Say I have a JavaScript object structured like so:
{
id: "someUniqueId",
foo: "otherData",
bar: 30
}
I want to store hundreds of these in RedisJSON. I am currently initializing a key 'json-objects'
as an empty object using the node-redis client:
await client.json.set('json-objects', `$`, {});
I am then adding objects to that key's root object like:
const dataToStore = {
id: "someUniqueId",
foo: "otherData",
bar: 30
}
await client.json.set('json-objects', `$.${dataToStore.id}`, dataToStore as any);
This results in a big object under they key 'json-objects'
that looks like:
{
"someUniqueId-1": {
id: "someUniqueId-1",
foo: "otherData",
bar: 30
},
"someUniqueId-2": {
id: "someUniqueId-2",
foo: "otherData2",
bar: 31
},
"someUniqueId-3": {
id: "someUniqueId-3",
foo: "otherData3",
bar: 32
},
and so on...
}
Which I can then query and update using paths:
await client.json.set('json-objects', `$.${id}.foo`, "someUpdatedData");
My question is: Is this the best way to store the data, or would it be more efficient to store each object at it's own RedisJSON key, or in another way?

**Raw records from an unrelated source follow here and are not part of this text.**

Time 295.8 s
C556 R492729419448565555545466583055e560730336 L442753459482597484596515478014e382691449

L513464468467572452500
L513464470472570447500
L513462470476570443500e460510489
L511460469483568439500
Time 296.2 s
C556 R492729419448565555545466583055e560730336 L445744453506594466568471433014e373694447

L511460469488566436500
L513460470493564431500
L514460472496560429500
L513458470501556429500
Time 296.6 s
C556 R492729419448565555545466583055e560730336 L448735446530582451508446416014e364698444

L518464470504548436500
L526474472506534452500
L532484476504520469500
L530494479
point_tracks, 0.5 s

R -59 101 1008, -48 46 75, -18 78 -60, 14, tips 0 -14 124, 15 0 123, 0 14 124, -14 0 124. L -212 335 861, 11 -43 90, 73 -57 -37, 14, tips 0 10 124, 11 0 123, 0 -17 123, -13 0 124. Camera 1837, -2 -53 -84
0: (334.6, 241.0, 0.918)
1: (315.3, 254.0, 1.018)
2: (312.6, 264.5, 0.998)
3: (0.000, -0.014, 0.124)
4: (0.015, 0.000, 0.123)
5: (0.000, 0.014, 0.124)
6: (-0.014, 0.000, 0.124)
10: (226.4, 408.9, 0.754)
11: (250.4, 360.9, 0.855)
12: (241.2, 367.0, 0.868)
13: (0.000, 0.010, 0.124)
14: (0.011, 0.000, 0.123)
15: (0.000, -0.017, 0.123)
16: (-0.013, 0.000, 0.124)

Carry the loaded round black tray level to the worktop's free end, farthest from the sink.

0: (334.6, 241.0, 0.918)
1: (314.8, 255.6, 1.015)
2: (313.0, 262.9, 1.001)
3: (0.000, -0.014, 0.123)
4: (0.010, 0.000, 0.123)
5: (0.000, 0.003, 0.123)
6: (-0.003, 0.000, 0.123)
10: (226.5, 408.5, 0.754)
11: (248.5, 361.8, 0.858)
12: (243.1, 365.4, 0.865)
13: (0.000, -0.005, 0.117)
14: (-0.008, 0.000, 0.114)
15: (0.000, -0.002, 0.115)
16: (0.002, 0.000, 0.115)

My only issue with doing it this way is how do I differentiate objectTypeA
from objectTypeB
when I inevitably need to cache other data types in RedisJSON? Could I prefix the key with a data type? Something like below:
const dataToStore = {
id: "someUniqueId",
foo: "otherData",
bar: 30
}
await client.json.set(dataToStore.id, `$`, dataToStore as any);
// -OR-
await client.json.set(`objectTypeA-${dataToStore.id}`, `$`, dataToStore as any);
This just doesn't feel like the preferred way to do this. Maybe what I'm doing now is actually not that inefficient with JSON path lookups?